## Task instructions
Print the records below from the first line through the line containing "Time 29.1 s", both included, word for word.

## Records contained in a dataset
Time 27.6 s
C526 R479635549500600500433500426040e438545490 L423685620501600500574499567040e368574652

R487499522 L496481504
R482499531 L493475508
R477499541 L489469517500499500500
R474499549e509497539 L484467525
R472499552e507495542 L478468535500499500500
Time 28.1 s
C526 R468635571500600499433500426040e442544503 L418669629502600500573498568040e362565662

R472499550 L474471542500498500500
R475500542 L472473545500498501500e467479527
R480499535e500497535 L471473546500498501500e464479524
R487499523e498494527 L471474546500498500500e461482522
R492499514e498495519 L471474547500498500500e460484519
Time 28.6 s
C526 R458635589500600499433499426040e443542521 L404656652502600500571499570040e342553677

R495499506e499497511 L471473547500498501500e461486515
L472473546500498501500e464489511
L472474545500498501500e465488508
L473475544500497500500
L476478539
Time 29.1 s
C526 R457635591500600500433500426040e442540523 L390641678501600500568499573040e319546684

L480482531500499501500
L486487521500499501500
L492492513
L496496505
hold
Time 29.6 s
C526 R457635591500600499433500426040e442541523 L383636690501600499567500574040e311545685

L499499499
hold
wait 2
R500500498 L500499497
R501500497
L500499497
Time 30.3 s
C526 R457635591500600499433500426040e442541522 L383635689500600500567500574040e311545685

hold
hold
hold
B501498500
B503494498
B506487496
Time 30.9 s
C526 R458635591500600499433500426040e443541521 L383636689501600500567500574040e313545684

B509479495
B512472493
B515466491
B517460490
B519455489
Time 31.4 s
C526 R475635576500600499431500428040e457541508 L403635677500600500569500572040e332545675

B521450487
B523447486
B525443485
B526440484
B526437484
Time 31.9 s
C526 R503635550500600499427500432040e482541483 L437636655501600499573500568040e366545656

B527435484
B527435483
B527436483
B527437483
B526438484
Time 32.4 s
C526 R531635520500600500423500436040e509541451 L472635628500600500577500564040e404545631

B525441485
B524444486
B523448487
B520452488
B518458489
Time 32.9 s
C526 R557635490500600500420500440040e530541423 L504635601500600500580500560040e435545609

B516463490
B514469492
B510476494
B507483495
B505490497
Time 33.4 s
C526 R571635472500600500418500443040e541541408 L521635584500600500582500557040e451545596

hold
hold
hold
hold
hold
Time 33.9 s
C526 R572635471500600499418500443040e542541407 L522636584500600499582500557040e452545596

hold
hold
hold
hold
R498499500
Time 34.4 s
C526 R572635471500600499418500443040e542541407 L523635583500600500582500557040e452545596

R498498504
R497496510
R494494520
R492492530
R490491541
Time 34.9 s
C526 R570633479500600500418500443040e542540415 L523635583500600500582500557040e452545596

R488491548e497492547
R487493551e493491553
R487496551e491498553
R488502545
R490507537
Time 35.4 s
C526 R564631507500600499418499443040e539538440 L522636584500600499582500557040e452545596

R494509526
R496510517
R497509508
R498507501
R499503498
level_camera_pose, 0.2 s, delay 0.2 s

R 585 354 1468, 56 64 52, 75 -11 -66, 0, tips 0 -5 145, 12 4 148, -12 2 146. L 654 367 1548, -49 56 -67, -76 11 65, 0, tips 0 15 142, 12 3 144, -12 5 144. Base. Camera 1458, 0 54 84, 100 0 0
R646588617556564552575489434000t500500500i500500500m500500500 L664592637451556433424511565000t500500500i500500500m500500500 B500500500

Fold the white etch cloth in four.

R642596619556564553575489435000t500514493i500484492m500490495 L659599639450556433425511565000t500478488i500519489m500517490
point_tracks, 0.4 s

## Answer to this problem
Time 27.6 s
C526 R479635549500600500433500426040e438545490 L423685620501600500574499567040e368574652

R487499522 L496481504
R482499531 L493475508
R477499541 L489469517500499500500
R474499549e509497539 L484467525
R472499552e507495542 L478468535500499500500
Time 28.1 s
C526 R468635571500600499433500426040e442544503 L418669629502600500573498568040e362565662

R472499550 L474471542500498500500
R475500542 L472473545500498501500e467479527
R480499535e500497535 L471473546500498501500e464479524
R487499523e498494527 L471474546500498500500e461482522
R492499514e498495519 L471474547500498500500e460484519
Time 28.6 s
C526 R458635589500600499433499426040e443542521 L404656652502600500571499570040e342553677

R495499506e499497511 L471473547500498501500e461486515
L472473546500498501500e464489511
L472474545500498501500e465488508
L473475544500497500500
L476478539
Time 29.1 s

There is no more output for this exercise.